‹ Analysis & Projections

Annual Energy Outlook 2015

Release Date: April 14, 2015   |  Next Release Date: March 2016 |  correction  |  full report

Market Trends: Electricity demand

Growth in electricity use slows, but use still increases by 29% from 2012 to 2040

Growth of electricity demand (including retail sales and direct use) has slowed in each decade since the 1950s, from 9.8%/year from 1949 to 1959 to only 0.7%/year since 2000. In the AEO2014 Reference case, electricity demand growth remains relatively low, as rising demand for electric services is offset by efficiency gains from new appliance standards and investments in energy-efficient equipment (Figure MT-29). Total electricity demand grows by 29% (0.9%/year), from 3,826 billion kilowatthours (kWh) in 2012 to 4,954 billion kWh in 2040.

figure data

Retail electricity sales grow by 25% (0.8%/year) in the Reference case, from 3,686 billion kWh in 2012 to 4,623 billion kWh in 2040. Population shifts to warmer regions with greater cooling requirements affect both residential and commercial electricity sales. Residential electricity sales grow by 21%, to 1,657 billion kWh in 2040, with cooling needs offset by more efficient appliances and light bulbs. Electricity sales to the commercial sector rise by 27%, to 1,675 billion kWh in 2040, with continuous growth in demand for electrical devices and equipment. Sales to the industrial sector rise by 30%, initially in the primary metals and bulk chemical industries and later in the food, construction, and metal-based durables industries.
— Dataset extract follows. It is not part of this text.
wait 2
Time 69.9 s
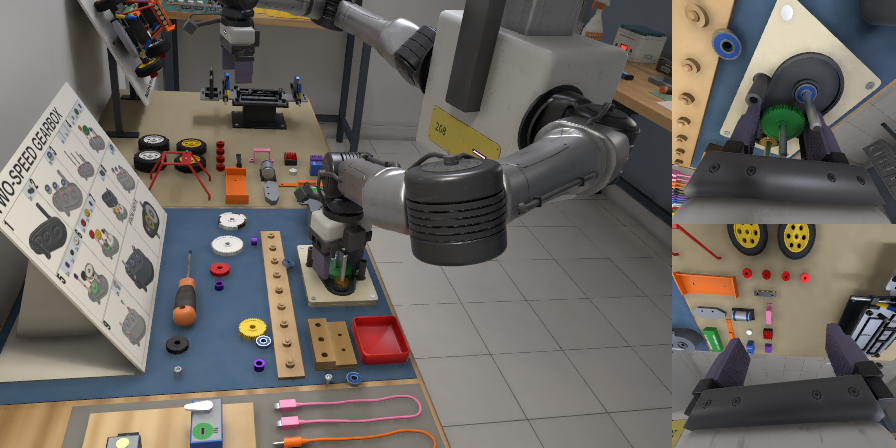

Electricity demand varies with different assumptions about economic growth, advances in energy-efficient technologies, and electricity prices. In the High Economic Growth case, electricity demand grows by 41% from 2012 to 2040, compared with 20% in the Low Economic Growth case and only 14% in the Best Available Demand Technology case. In the High Oil and Gas Resource Case, a 2% decline in electricity prices from 2012 to 2040, because of greater natural gas availability, results in demand growth of 35% over the same period. In contrast, in the Reference Case, electricity prices increase by 13% over the projection, while demand increases by 29%.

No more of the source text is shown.